Create an "APR::BucketAlloc" object:
$ba = APR::BucketAlloc->new($pool);
class: "APR::BucketAlloc"
arg1: $pool ( "APR::Pool object" )
The pool used to create this object.
ret: $ba ( "APR::BucketAlloc object" )
The new object.
since: 2.0.00
This bucket allocation list (freelist) is used to create new buckets (via "APR::Bucket->new") and bucket brigades (via
"APR::Brigade->new").
You only need to use this method if you aren't running under httpd.

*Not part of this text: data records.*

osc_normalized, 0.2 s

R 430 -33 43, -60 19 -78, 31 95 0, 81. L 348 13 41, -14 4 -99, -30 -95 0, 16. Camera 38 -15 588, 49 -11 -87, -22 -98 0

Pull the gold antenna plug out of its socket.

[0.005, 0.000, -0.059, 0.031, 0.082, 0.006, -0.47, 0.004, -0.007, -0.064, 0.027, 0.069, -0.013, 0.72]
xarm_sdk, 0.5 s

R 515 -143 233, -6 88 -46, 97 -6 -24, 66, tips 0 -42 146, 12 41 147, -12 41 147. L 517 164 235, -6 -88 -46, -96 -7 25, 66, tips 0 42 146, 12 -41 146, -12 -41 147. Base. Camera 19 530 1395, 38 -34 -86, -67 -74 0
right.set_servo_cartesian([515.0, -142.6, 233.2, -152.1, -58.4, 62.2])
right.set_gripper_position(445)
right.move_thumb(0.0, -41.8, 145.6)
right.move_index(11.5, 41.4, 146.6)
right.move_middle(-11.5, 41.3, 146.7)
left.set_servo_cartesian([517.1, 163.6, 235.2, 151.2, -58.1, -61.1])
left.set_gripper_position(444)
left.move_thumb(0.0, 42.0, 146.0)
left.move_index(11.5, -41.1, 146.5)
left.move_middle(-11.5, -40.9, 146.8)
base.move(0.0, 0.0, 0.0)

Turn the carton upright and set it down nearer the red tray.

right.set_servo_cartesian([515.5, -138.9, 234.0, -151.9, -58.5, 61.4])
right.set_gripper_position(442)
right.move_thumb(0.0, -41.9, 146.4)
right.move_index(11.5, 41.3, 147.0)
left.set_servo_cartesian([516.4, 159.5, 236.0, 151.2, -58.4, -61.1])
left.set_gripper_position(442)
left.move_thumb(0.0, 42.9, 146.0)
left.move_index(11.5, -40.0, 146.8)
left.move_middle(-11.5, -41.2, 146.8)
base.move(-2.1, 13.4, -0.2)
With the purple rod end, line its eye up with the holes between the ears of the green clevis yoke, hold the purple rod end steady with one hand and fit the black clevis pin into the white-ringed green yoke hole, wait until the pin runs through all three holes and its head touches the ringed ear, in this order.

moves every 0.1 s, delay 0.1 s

If you are running under mod_perl, you already have a bucket
allocation available via "$c->bucket_alloc" and "$bb->bucket_alloc".
Example:
use APR::BucketAlloc ();
use APR::Pool ();
my $ba = APR::BucketAlloc->(APR::Pool->pool);
my $eos_b = APR::Bucket::eos_create($ba);
"destroy"
Destroy an "APR::BucketAlloc object":
$ba->destroy;
arg1: $ba ( "APR::BucketAlloc object" )
The freelist to destroy.
ret: no return value
since: 2.0.00
Once destroyed this object may not be used again.

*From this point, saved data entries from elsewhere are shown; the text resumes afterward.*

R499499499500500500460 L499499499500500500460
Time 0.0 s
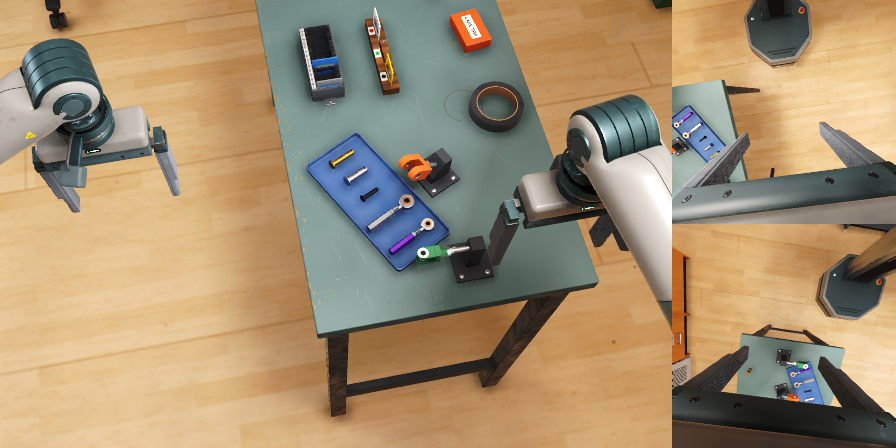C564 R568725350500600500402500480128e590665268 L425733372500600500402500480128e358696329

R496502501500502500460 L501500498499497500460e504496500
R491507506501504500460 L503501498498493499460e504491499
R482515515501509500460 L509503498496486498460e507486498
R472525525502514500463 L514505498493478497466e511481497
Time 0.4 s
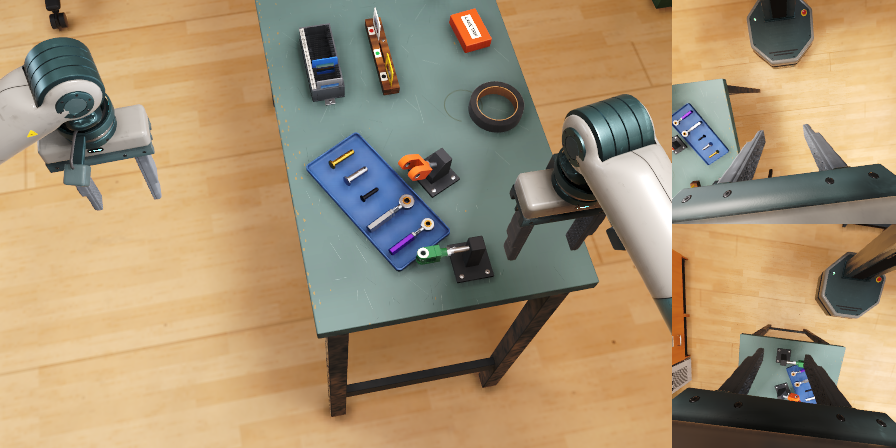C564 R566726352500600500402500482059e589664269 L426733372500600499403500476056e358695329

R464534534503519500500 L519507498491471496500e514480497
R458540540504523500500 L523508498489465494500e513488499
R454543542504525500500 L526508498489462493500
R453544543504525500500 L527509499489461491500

You need to destroy $ba only if you have created it via "APR::BucketAlloc->new". If you try to destroy an allocation not created by this
method, you will get a segmentation fault.
Moreover normally it is not necessary to destroy allocators, since the pool which created them will destroy them during that pool's cleanup
phase.
See Also
mod_perl 2.0 documentation.
Copyright
mod_perl 2.0 and its core modules are copyrighted under The Apache Software License, Version 2.0.
Authors
The mod_perl development team and numerous contributors.
perl v5.18.22install::TempContent::Objects::mod_perl-2.0.9::docs::api::APR::BucketAlloc(3)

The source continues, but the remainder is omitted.